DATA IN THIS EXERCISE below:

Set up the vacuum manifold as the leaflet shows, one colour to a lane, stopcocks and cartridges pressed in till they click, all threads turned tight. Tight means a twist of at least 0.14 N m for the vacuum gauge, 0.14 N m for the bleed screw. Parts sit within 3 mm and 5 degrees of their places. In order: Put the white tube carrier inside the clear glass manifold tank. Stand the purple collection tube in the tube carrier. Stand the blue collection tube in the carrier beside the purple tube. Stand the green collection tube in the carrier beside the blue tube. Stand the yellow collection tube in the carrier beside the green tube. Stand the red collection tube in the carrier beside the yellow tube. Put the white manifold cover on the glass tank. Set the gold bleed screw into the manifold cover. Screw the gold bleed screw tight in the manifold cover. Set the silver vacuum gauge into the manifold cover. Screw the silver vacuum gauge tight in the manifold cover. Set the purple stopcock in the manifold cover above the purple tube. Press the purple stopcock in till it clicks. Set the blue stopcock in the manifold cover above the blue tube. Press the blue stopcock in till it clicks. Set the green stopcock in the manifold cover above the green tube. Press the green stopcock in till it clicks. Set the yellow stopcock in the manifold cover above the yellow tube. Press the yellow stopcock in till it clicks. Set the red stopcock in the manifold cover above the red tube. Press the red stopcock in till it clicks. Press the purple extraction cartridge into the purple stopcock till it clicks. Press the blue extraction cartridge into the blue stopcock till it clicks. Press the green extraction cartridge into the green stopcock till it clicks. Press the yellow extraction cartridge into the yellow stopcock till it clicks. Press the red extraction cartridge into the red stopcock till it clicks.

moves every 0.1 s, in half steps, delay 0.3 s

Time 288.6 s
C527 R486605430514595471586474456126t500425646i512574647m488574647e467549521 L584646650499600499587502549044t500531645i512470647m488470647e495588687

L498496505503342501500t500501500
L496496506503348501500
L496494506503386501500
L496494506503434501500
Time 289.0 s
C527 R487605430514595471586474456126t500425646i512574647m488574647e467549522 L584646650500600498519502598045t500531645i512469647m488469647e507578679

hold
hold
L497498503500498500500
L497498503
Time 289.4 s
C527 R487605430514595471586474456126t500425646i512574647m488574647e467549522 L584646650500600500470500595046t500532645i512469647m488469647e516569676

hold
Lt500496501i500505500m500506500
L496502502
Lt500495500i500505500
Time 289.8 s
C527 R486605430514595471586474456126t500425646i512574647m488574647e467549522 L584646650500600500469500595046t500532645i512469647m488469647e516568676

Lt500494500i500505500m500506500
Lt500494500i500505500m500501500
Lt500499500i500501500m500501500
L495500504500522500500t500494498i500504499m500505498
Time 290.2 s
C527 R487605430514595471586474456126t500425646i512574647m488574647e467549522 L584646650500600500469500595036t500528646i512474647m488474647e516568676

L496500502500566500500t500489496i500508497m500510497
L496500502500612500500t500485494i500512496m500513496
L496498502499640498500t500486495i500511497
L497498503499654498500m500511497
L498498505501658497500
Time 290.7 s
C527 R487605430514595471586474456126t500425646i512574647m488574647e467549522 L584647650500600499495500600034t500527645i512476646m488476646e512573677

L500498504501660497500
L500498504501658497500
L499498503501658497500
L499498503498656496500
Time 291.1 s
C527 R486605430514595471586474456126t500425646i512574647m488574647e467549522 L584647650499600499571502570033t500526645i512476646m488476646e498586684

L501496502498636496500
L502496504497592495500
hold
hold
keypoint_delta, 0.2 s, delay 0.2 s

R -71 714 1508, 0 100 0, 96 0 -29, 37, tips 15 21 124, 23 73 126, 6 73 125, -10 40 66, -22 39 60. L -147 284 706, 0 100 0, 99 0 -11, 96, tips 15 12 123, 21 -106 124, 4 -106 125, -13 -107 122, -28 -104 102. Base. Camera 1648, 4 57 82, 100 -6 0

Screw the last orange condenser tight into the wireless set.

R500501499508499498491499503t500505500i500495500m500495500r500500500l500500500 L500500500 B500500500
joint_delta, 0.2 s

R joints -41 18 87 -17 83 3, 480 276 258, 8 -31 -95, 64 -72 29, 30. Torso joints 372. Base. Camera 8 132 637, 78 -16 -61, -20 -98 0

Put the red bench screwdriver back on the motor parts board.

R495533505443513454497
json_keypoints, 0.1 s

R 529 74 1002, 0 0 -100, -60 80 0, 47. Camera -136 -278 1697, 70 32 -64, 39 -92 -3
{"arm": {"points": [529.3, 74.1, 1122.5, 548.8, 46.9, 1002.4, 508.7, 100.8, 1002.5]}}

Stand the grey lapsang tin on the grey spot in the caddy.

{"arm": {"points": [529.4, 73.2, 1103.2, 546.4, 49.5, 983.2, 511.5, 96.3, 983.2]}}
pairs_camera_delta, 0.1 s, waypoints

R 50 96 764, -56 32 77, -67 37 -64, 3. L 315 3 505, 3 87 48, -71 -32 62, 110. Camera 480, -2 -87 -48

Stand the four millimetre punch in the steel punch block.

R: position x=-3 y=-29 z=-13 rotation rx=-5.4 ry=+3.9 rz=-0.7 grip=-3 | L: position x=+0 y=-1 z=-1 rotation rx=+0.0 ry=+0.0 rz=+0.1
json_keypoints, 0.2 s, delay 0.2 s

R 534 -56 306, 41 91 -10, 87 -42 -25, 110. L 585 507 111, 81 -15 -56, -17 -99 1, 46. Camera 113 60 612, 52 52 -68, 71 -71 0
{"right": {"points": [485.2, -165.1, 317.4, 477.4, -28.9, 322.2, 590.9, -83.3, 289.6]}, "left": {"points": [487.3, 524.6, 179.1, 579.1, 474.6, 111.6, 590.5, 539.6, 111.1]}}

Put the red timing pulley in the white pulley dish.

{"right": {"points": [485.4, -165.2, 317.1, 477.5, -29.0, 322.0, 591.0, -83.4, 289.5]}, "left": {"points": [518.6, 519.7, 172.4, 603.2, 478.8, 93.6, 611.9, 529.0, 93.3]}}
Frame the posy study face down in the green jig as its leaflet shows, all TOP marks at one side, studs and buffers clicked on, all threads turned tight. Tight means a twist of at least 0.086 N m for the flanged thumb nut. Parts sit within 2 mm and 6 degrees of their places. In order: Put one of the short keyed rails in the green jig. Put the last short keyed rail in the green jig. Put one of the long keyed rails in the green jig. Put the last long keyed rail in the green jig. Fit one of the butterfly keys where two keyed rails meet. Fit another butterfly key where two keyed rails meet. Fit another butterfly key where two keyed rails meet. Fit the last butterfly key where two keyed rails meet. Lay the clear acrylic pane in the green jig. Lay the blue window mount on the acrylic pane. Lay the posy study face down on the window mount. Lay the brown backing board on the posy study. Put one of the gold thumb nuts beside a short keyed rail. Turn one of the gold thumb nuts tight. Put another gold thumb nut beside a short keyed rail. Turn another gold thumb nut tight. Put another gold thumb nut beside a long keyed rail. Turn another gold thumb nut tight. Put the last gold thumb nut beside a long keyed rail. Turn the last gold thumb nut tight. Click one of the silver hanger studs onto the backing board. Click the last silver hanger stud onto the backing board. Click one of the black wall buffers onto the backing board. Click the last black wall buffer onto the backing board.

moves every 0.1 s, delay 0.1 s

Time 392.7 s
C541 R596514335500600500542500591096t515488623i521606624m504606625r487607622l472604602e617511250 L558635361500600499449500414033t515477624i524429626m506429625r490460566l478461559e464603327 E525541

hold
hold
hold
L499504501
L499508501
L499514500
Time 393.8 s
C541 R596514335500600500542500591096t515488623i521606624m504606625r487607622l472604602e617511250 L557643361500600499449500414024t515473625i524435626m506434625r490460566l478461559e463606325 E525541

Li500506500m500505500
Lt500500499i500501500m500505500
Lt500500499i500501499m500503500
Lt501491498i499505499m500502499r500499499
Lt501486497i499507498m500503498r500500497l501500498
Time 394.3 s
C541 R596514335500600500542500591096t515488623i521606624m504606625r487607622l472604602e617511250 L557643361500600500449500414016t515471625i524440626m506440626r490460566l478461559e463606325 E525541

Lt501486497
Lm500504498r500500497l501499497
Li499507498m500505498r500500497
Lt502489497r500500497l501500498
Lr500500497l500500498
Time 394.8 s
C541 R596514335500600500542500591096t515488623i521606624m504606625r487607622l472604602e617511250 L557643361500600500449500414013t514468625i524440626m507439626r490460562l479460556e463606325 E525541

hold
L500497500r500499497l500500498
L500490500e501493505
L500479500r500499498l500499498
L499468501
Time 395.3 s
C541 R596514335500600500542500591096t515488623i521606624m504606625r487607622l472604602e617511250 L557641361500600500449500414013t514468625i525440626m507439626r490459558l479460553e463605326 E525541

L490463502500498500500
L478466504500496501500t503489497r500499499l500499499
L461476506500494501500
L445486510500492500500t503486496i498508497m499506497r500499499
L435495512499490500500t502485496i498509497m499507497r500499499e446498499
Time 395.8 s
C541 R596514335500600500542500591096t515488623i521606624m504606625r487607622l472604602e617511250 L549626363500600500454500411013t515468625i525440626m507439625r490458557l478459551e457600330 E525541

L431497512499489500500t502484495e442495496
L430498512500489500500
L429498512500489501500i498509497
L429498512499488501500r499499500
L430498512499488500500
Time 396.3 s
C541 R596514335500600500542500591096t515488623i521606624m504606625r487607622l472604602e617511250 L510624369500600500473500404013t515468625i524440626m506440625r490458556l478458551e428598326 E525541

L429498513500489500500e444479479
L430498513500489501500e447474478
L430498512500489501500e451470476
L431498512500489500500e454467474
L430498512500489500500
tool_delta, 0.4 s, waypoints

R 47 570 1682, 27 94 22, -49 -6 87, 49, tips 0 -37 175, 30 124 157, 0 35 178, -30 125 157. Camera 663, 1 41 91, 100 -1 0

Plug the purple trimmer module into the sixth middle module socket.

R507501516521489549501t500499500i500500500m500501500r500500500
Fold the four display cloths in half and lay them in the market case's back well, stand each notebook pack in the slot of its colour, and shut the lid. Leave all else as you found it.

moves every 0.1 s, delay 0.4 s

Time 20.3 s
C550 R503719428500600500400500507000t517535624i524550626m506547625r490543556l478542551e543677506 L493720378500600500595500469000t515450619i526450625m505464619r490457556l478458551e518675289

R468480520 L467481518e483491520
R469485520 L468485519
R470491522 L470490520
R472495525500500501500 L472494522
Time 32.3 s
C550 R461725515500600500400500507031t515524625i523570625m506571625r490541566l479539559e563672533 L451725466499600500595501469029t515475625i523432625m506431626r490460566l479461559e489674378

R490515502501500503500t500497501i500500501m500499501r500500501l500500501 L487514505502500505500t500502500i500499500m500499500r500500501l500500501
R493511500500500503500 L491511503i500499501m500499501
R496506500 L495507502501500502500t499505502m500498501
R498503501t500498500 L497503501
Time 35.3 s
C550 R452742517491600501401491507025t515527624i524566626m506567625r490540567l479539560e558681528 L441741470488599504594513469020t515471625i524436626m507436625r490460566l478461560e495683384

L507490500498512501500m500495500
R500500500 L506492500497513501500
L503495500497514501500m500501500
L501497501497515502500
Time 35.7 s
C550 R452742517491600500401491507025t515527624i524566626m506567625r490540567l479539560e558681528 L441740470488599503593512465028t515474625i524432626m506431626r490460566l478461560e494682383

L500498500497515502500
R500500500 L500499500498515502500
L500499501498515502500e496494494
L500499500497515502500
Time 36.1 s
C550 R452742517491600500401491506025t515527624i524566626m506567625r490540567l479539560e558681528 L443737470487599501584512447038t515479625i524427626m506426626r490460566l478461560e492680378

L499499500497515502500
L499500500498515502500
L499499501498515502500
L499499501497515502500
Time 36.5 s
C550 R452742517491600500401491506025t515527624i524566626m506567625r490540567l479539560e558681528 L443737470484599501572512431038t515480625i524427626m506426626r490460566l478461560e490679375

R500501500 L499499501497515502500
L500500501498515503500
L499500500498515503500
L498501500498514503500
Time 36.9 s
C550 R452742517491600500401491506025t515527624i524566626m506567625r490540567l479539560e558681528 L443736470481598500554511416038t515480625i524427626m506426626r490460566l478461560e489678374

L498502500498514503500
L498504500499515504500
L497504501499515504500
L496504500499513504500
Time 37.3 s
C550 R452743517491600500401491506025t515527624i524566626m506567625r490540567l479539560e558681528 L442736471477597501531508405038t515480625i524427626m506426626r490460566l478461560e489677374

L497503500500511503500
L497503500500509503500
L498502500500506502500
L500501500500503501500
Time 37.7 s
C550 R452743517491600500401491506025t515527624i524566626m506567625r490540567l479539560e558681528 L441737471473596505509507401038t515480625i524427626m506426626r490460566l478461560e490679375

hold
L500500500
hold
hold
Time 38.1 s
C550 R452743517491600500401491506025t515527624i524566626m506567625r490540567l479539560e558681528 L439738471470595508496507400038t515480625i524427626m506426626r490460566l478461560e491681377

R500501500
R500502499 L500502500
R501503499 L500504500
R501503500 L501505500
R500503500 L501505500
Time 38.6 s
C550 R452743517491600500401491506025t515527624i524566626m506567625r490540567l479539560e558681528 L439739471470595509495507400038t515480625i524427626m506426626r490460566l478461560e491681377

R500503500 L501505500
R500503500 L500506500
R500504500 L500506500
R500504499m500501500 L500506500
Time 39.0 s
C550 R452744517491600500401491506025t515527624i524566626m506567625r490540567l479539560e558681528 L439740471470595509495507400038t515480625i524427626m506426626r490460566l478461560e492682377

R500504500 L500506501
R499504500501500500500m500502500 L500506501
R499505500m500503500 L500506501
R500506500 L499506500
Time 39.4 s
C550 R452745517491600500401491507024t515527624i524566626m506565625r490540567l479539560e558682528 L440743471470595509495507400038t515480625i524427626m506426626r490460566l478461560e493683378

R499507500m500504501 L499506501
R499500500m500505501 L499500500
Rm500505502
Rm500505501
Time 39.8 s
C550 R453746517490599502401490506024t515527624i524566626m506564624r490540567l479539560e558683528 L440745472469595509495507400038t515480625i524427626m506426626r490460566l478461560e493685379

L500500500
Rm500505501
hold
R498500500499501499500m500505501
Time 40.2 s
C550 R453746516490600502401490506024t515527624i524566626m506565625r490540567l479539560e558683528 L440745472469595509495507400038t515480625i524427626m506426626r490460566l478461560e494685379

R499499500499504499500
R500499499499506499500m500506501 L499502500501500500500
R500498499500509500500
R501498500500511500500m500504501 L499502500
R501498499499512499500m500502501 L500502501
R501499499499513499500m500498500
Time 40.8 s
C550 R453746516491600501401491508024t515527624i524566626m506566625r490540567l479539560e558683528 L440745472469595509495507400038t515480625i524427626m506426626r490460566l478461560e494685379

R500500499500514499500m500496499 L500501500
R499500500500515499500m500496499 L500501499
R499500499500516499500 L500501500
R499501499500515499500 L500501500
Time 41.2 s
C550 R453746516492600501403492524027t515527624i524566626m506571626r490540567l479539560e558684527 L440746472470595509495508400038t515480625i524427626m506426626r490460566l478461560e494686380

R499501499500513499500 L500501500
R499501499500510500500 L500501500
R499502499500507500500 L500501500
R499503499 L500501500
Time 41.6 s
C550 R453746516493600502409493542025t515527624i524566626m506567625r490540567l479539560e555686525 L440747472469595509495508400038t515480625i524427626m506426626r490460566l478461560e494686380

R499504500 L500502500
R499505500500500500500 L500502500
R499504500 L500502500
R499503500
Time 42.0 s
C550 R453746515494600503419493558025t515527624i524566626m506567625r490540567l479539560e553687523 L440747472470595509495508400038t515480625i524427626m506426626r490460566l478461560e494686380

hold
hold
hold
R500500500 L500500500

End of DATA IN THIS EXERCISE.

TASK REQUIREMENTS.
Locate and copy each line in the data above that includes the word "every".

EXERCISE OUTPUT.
moves every 0.1 s, in half steps, delay 0.3 s
moves every 0.1 s, delay 0.1 s
moves every 0.1 s, delay 0.4 s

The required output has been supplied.